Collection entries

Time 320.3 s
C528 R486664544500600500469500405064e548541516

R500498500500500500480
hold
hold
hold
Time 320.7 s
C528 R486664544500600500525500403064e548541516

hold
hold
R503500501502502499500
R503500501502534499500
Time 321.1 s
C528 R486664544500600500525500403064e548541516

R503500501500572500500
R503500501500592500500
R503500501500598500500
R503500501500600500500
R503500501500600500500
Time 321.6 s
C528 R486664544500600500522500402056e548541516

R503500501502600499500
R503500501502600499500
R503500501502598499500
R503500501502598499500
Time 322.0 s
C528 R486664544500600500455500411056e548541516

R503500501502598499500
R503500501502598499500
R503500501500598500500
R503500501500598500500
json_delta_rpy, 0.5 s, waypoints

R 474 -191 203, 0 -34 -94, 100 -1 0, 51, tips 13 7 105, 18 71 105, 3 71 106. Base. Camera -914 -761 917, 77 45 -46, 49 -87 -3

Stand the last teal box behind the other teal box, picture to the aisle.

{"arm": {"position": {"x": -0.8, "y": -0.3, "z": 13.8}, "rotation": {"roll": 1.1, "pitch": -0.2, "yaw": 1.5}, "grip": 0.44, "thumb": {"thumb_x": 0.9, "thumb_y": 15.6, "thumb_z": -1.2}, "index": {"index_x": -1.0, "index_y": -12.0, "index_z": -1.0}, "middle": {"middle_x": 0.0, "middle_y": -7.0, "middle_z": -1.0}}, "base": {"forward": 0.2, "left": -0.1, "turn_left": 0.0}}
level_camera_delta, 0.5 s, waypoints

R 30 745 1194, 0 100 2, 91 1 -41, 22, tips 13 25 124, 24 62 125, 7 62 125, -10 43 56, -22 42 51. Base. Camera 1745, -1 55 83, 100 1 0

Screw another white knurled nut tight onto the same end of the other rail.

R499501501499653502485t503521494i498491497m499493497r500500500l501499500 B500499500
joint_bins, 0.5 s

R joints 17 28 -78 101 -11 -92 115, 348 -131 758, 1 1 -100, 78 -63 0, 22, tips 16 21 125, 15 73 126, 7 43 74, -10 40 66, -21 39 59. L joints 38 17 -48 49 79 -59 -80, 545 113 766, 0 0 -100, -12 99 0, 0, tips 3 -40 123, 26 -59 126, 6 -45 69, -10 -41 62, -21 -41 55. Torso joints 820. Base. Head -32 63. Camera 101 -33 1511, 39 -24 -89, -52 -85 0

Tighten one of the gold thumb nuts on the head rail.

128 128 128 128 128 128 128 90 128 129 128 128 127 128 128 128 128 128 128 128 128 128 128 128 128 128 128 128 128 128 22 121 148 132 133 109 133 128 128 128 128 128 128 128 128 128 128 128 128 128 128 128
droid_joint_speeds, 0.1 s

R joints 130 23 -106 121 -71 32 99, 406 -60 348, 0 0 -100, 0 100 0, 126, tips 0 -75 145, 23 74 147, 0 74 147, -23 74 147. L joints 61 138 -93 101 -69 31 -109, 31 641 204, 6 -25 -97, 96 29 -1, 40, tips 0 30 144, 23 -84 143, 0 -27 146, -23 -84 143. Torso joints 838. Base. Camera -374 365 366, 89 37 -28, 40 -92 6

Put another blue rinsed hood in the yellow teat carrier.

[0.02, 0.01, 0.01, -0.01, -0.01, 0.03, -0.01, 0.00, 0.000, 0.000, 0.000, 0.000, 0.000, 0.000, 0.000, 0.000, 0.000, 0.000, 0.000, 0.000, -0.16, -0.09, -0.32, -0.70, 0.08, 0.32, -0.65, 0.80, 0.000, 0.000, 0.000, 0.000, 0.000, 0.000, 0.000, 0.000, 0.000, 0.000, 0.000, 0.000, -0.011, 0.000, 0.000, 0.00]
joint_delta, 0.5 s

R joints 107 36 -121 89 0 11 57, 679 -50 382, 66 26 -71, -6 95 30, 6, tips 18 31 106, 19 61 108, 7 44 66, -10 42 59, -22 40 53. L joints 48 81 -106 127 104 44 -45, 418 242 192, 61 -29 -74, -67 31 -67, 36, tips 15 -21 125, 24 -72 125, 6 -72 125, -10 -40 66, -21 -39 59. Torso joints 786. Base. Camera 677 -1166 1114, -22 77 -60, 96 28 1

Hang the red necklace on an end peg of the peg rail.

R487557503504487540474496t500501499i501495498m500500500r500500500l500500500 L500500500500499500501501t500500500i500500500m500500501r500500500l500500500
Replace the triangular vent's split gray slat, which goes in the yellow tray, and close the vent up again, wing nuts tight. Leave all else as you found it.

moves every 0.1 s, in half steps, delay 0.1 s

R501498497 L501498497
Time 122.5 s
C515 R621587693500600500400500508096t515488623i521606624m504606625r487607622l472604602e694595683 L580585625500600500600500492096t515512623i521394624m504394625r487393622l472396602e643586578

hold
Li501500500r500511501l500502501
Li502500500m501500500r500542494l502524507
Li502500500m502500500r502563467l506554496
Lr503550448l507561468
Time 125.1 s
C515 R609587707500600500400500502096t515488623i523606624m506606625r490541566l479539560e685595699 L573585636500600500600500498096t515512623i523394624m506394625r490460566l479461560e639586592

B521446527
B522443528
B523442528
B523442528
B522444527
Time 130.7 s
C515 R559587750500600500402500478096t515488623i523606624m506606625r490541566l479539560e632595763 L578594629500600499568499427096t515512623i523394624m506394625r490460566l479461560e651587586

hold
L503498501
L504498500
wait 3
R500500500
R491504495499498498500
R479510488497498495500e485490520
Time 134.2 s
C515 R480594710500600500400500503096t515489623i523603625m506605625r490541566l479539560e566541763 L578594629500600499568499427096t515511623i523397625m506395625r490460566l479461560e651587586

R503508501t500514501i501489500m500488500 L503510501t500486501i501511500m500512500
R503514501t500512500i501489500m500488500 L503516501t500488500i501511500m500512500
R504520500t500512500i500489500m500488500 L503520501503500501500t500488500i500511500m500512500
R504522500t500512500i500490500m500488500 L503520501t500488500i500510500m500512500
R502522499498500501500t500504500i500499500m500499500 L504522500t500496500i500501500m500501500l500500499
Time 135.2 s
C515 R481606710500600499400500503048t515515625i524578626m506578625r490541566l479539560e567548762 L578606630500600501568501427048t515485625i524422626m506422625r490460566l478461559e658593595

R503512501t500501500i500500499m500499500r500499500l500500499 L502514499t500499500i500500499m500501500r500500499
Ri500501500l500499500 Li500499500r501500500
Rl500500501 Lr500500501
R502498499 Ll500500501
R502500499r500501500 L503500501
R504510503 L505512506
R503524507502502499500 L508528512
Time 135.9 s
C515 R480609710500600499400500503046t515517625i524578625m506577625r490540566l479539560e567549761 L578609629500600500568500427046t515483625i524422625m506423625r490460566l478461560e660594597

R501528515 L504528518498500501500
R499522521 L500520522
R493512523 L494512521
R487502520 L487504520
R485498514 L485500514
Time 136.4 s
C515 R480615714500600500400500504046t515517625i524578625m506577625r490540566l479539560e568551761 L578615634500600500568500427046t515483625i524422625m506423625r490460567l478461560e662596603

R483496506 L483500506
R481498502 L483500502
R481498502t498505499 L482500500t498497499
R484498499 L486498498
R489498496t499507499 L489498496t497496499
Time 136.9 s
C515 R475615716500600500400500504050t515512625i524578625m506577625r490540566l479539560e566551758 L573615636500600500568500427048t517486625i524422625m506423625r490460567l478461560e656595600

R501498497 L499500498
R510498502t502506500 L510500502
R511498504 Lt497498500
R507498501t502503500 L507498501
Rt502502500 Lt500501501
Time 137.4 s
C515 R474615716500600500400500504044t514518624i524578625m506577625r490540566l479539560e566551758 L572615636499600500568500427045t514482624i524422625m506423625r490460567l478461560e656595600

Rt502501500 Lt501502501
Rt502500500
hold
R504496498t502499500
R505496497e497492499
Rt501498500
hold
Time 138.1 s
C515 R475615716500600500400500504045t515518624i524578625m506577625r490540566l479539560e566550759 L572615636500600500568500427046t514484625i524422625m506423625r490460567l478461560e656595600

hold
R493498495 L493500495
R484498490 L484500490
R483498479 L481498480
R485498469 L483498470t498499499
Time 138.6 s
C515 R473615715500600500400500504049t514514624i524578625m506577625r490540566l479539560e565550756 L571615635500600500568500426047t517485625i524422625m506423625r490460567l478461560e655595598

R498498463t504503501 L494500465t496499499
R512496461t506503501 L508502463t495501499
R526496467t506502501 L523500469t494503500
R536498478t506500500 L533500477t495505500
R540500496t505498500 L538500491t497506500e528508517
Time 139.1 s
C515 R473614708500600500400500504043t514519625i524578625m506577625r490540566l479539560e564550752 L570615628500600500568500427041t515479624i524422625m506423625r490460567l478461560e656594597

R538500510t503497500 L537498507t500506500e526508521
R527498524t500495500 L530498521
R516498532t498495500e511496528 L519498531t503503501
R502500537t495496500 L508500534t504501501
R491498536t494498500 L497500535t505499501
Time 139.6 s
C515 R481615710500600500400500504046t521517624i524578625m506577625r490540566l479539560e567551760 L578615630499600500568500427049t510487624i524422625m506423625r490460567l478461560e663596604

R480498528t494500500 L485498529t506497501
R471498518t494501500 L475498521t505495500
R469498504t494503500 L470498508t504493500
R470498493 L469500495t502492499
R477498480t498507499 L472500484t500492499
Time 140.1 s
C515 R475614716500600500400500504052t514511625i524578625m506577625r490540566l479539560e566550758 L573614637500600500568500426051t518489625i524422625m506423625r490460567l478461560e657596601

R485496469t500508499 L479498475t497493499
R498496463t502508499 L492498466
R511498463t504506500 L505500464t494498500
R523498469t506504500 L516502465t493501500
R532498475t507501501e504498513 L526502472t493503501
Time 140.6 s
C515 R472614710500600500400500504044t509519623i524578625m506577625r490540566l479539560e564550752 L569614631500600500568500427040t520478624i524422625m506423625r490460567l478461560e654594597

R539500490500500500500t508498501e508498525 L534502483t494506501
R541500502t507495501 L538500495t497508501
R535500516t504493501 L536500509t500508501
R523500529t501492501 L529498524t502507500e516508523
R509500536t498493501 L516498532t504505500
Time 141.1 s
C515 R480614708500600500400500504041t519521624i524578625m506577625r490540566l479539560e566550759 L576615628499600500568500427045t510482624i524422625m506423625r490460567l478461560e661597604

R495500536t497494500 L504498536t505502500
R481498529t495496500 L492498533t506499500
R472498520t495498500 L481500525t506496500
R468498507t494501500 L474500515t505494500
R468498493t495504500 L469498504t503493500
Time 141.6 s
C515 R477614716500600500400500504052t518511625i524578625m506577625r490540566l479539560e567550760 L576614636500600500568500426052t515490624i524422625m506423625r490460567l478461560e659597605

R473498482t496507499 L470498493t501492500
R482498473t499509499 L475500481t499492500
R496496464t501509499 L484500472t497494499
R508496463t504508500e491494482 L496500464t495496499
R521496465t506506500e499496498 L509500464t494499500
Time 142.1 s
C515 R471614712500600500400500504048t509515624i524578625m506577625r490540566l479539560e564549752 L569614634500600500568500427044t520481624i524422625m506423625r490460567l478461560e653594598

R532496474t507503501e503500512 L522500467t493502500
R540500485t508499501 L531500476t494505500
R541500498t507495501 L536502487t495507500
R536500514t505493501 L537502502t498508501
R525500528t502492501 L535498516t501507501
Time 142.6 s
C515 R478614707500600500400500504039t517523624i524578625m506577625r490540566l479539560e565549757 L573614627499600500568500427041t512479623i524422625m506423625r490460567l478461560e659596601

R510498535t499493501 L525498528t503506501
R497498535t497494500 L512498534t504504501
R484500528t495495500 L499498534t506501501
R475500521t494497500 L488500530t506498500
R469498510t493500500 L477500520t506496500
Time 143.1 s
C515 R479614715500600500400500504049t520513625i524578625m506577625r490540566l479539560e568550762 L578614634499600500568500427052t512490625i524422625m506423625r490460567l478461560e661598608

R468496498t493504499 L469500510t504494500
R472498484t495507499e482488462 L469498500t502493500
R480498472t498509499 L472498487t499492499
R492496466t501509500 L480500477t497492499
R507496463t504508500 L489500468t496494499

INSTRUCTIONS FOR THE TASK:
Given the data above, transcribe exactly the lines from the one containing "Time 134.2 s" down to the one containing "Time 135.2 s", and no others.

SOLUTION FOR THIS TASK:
Time 134.2 s
C515 R480594710500600500400500503096t515489623i523603625m506605625r490541566l479539560e566541763 L578594629500600499568499427096t515511623i523397625m506395625r490460566l479461560e651587586

R503508501t500514501i501489500m500488500 L503510501t500486501i501511500m500512500
R503514501t500512500i501489500m500488500 L503516501t500488500i501511500m500512500
R504520500t500512500i500489500m500488500 L503520501503500501500t500488500i500511500m500512500
R504522500t500512500i500490500m500488500 L503520501t500488500i500510500m500512500
R502522499498500501500t500504500i500499500m500499500 L504522500t500496500i500501500m500501500l500500499
Time 135.2 s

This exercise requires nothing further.